Sittingbourne is an industrial town situated in the Swale district of Kent in south east England, 17 miles (27 km) from Canterbury and 45 miles (72 km) from London. The town sits beside the Roman Watling Street, an ancient British trackway used by the Romans and the Anglo-Saxons and next to the Swale, a strip of sea separating mainland Kent from the Isle of Sheppey. The town became prominent after the death of Thomas Becket in 1170, since it provided a convenient resting point on the road from London to Canterbury and Dover.

Sittingbourne is growing rapidly due to a number of large residential developments, and its railway line links to London Victoria and HS1 to St Pancras International, the journey taking about an hour from Sittingbourne railway station.

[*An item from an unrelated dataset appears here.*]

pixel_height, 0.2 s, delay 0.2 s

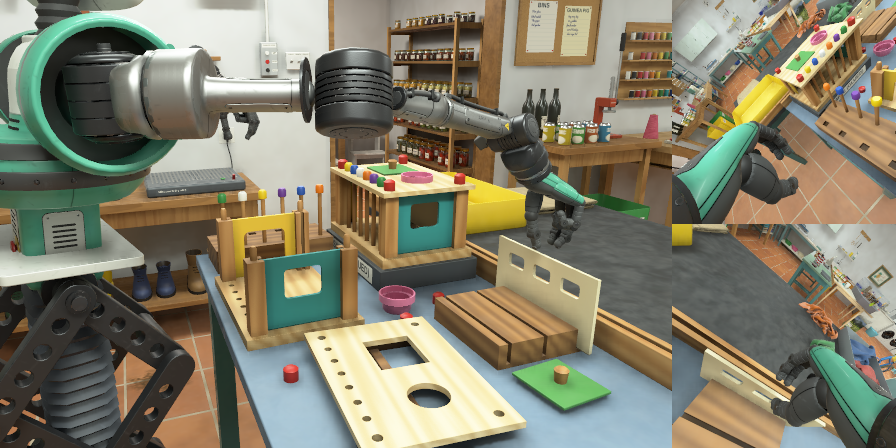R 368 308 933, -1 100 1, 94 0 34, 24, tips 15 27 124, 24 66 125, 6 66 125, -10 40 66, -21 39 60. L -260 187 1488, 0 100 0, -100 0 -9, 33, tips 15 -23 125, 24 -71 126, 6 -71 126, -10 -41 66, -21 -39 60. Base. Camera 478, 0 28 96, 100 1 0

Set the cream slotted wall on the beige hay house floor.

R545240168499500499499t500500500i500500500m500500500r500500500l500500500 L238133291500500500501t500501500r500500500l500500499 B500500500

Sittingbourne owes its name to a modernised version of an observation on its location. The town's name came from the fact that there is a small stream or "bourne" running underground in part of the town. Hasted writing in the 1790s in his History of Kent states that:

The Kent Hundred Rolls of 1274-5, preserved in the National Archives, record Sittingbourne as Sydingeburn in the following entries " Item dicunt quod Johannes Maresescall de Synele tenet unam parvam purpresturam in villa de Sydingeburn et solvit domino regi per annum 1d et dominus rex nichil perdit et quod Petrus de London tenet unam parvam purpresturam in villa de Sydingeburn et solvit inde per annum domino regi 1d et rex nichil perdit." Translated as, "Then they say John Marshall de Synele holds one small encroachment in the vill of Sittingbourne and he pays the lord king 1d. each year and the lord king loses nothing and that Peter of London holds one small encroachment in the vill of Sittingbourne and he pays 1d. each year to the lord king and the king loses nothing."

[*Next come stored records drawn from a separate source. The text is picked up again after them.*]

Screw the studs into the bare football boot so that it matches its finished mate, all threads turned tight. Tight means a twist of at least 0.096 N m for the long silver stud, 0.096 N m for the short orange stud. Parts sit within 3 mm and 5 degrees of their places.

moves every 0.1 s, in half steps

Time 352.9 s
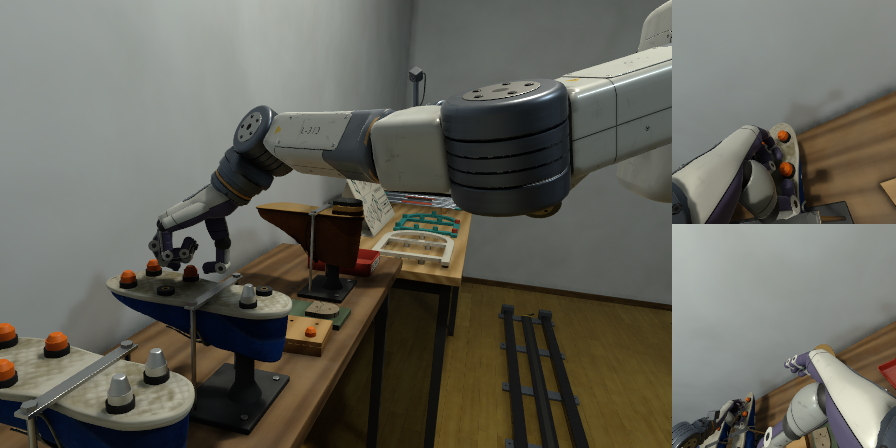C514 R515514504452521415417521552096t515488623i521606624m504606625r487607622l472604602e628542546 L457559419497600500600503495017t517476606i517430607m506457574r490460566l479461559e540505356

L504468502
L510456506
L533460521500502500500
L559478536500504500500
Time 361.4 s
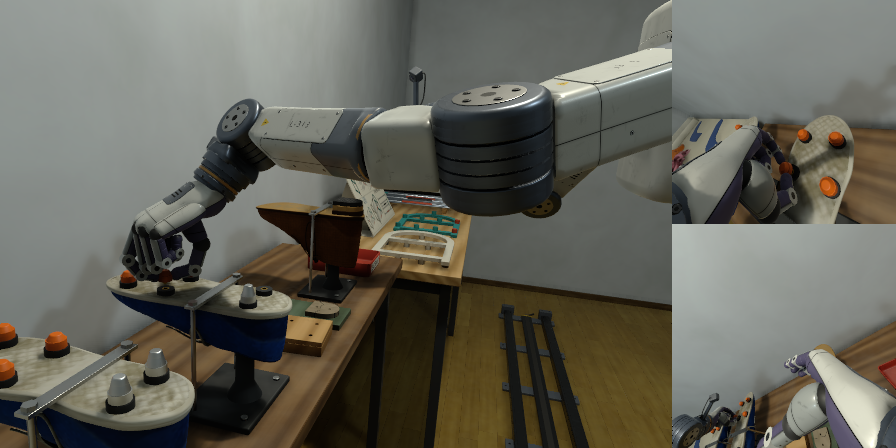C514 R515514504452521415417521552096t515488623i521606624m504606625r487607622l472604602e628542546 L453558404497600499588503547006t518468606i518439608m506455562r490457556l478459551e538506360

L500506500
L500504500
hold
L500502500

There is evidence of settlement in the area before 2000 BC, with farming and trading tribes living inland to avoid attack, yet close enough to access the sea at Milton Creek. In AD 43 the Romans invaded Kent, and to make access quicker between London and Dover, built Watling Street, which passed straight through Sittingbourne. As a point where sea access met road access, the port of Milton Regis became the Roman administrative centre for the area, with some 20 villas so far discovered, but Sittingbourne remained a minor hamlet throughout Roman times. Most Roman finds in this area were due to the efforts of 19th century brick makers who used topsoil to make bricks, and uncovered the finds; and preserved thanks to banker George Payne, who preserved or bought materials and published his works in 1893 in Collectanea Cantiana.